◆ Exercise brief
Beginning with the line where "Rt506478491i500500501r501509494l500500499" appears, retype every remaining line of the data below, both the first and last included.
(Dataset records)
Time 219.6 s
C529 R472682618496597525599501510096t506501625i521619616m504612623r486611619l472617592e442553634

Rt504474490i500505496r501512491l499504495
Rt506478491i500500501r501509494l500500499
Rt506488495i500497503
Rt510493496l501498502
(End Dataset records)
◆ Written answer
Rt506478491i500500501r501509494l500500499
Rt506488495i500497503
Rt510493496l501498502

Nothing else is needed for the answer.